English hornets (wasps) scare the living crap out of me

spoco2 says...

>> ^xxovercastxx:
Thank you, Zonbie, for being a voice of reason in this thread. The European hornet is not aggressive unless defending a nest and the males are not even equipped with a stinger.
Spoco, the European wasp and hornet are not the same animal. The wasp is as you describe: aggressive, frail and interested in human food. The hornet is none of these.
Excluding those with allergies, I don't get the terror people have of bees/wasps/hornets/etc. Being stung is really not a big deal. Certainly no reason to call for a hunt to extinction.

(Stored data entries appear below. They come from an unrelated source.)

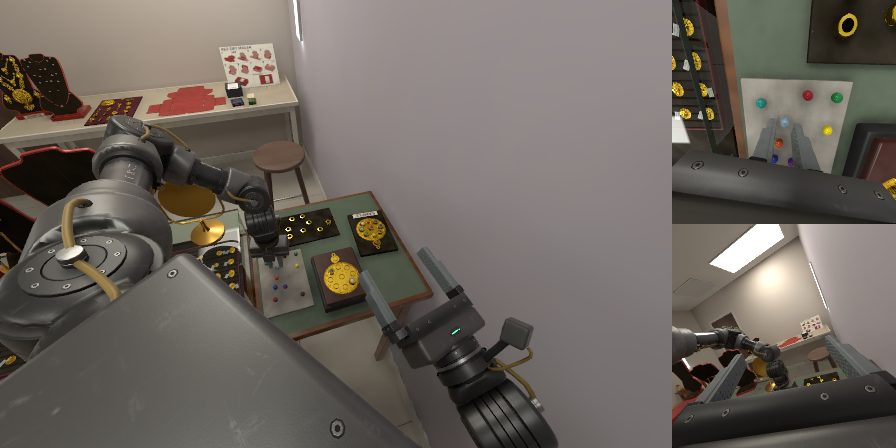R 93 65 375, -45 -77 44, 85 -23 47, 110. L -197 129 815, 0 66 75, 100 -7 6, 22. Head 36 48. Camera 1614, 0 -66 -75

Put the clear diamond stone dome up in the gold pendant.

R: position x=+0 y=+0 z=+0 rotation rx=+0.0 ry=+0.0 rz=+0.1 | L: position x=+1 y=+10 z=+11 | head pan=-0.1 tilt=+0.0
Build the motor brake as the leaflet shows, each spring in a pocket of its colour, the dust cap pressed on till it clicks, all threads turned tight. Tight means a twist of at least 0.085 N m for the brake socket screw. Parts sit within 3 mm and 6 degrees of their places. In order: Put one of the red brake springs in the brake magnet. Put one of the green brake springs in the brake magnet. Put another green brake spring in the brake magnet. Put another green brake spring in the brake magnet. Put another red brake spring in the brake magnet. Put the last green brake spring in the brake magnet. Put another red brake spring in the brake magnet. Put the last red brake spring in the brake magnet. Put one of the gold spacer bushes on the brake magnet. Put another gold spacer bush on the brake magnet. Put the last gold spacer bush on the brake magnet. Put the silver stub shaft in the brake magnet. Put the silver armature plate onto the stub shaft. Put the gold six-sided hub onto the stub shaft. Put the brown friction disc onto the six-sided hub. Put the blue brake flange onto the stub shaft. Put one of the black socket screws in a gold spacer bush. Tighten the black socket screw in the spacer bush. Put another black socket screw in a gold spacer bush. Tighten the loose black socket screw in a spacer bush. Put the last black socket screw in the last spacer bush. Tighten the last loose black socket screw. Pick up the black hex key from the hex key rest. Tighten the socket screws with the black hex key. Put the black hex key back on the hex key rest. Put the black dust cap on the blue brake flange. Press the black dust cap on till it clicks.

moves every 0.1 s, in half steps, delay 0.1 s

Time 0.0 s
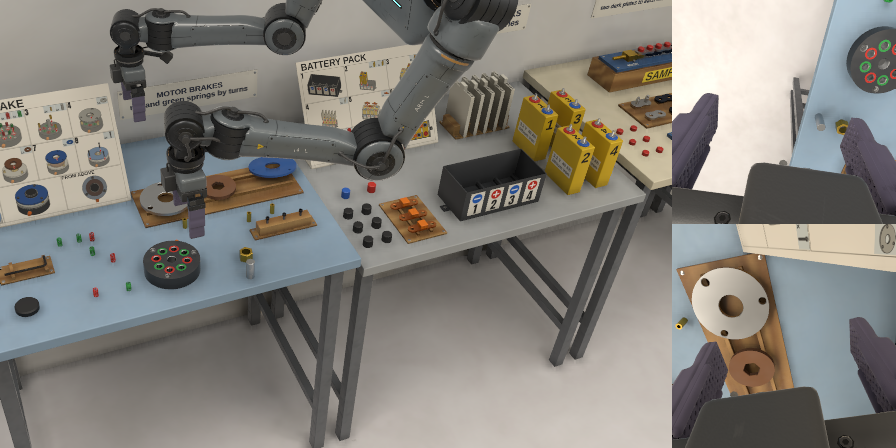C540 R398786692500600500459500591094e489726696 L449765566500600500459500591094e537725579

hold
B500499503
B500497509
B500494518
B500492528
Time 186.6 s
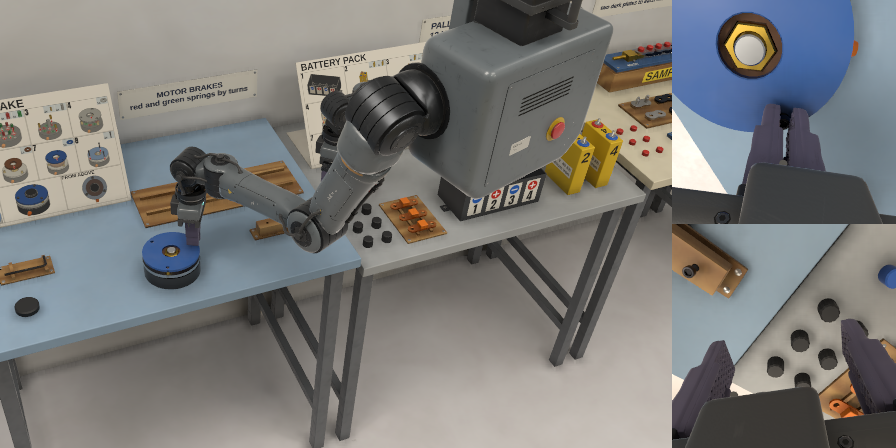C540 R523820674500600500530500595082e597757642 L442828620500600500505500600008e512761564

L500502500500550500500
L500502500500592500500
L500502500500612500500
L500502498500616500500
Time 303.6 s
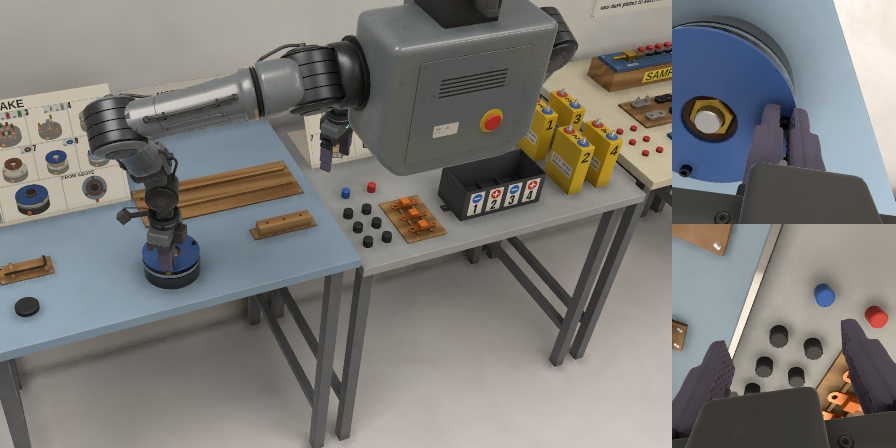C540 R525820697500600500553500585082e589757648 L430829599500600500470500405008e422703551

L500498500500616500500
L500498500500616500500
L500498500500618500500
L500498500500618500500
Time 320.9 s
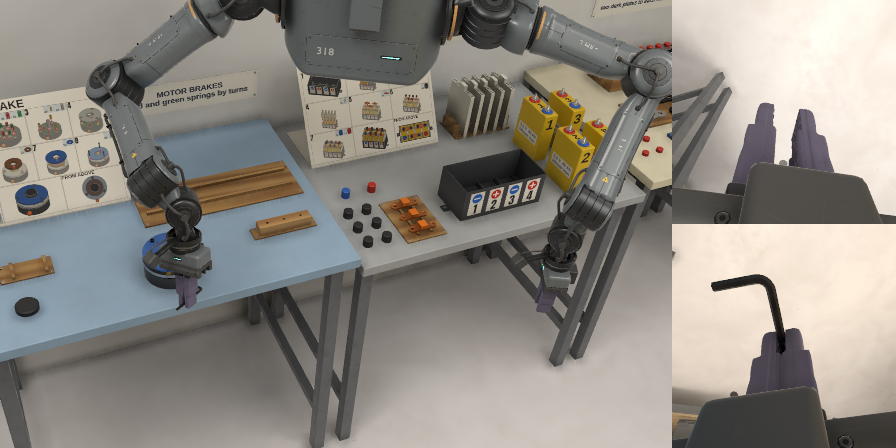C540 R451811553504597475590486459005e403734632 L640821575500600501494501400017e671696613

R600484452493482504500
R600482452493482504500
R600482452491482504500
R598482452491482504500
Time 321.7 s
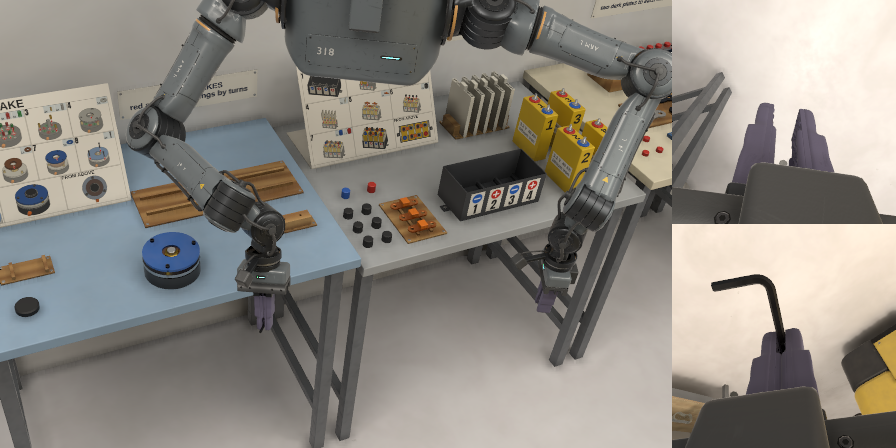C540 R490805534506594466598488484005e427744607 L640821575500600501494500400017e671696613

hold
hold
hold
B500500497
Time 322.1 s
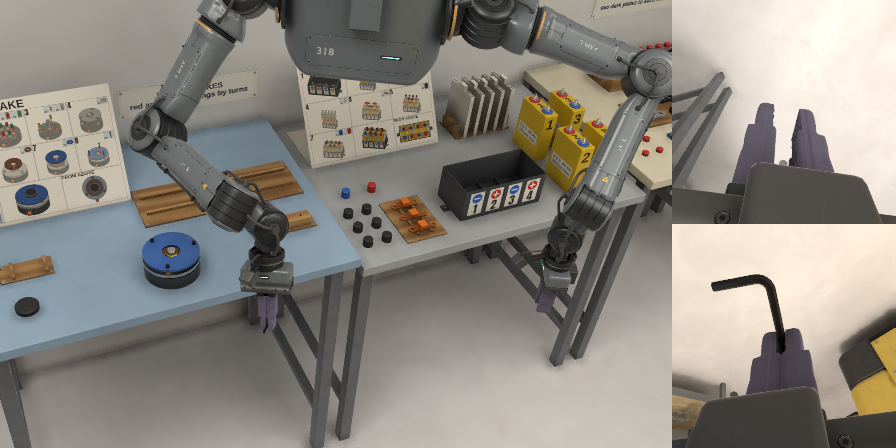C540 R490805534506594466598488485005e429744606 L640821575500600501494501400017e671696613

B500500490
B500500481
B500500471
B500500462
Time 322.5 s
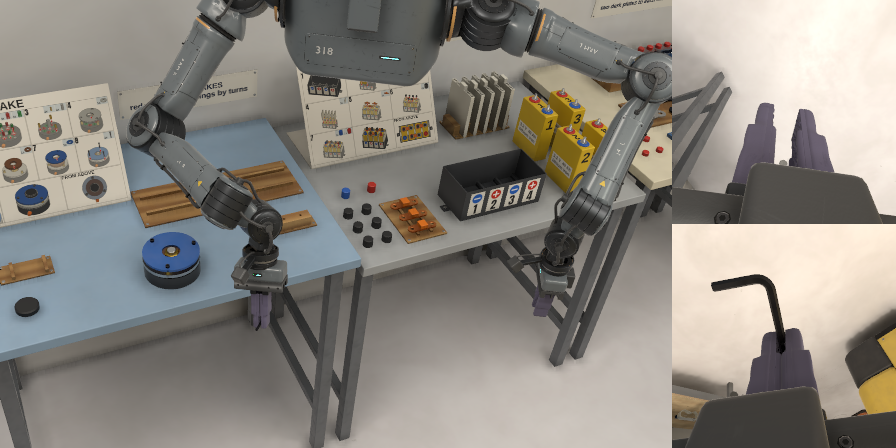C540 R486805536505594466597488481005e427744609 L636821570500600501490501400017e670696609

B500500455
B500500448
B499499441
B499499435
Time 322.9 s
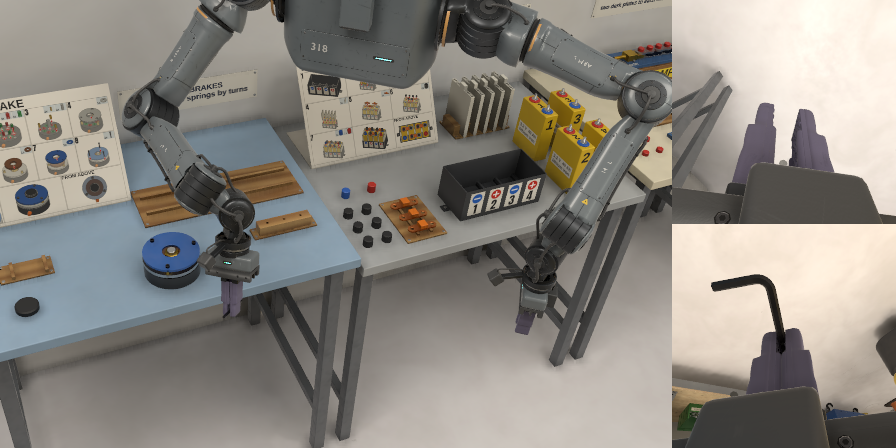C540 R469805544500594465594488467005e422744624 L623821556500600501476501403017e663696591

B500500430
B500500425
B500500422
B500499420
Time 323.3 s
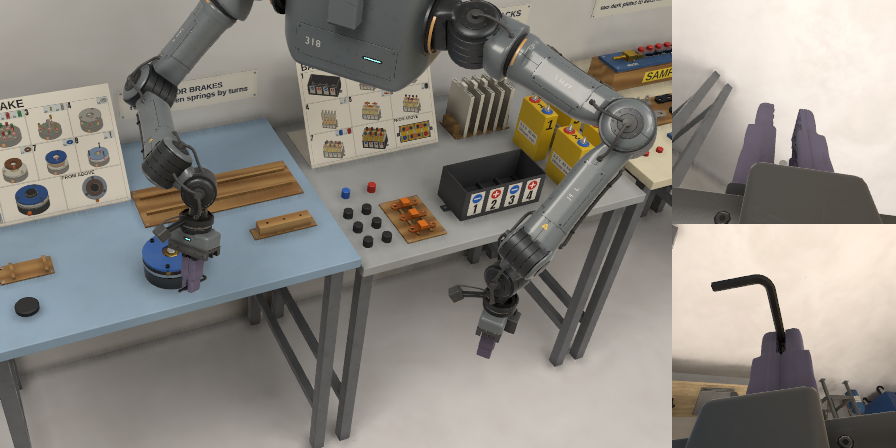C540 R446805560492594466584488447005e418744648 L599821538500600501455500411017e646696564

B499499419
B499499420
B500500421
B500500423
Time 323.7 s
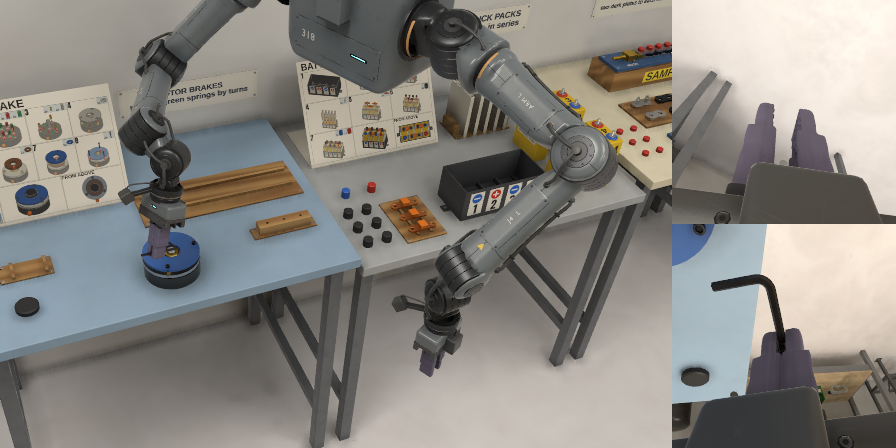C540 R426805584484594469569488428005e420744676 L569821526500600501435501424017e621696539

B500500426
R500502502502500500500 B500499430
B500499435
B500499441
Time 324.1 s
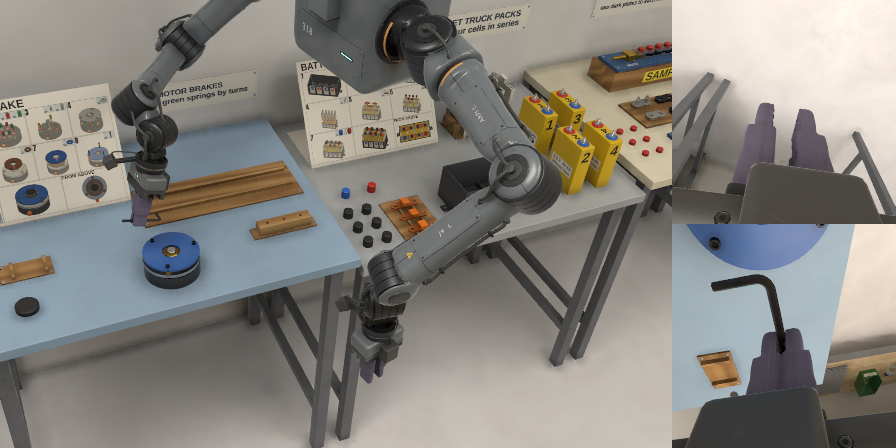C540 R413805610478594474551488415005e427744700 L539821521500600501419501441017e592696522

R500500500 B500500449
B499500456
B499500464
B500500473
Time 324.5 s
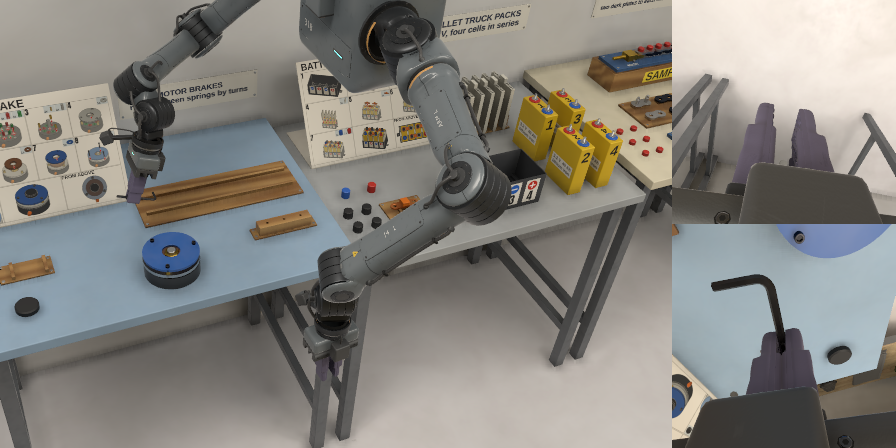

Thanks for the clarification overcast, that does clear things up a bit. I don't dislike bees at all, they leave us alone, it's the aggressiveness of the European wasps I hate, they damn well chase you around (and the kids, I predominantly am trying to keep them from the kids, I'd rather not have a screaming kid on my hands). If they just left us alone I'd be fine with them, but they really are aggressive bastards, and their sting hurts enough that I'd rather them not be around.

Plus they're introduced to this country, so we should be able to eradicate them with impunity... (ok, don't extend that too far else all people in this country other than Aboriginals fit in the same basket)

English hornets (wasps) scare the living crap out of me

xxovercastxx says...

Thank you, Zonbie, for being a voice of reason in this thread. The European hornet is not aggressive unless defending a nest and the males are not even equipped with a stinger.

Spoco, the European wasp and hornet are not the same animal. The wasp is as you describe: aggressive, frail and interested in human food. The hornet is none of these.

Excluding those with allergies, I don't get the terror people have of bees/wasps/hornets/etc. Being stung is really not a big deal. Certainly no reason to call for a hunt to extinction.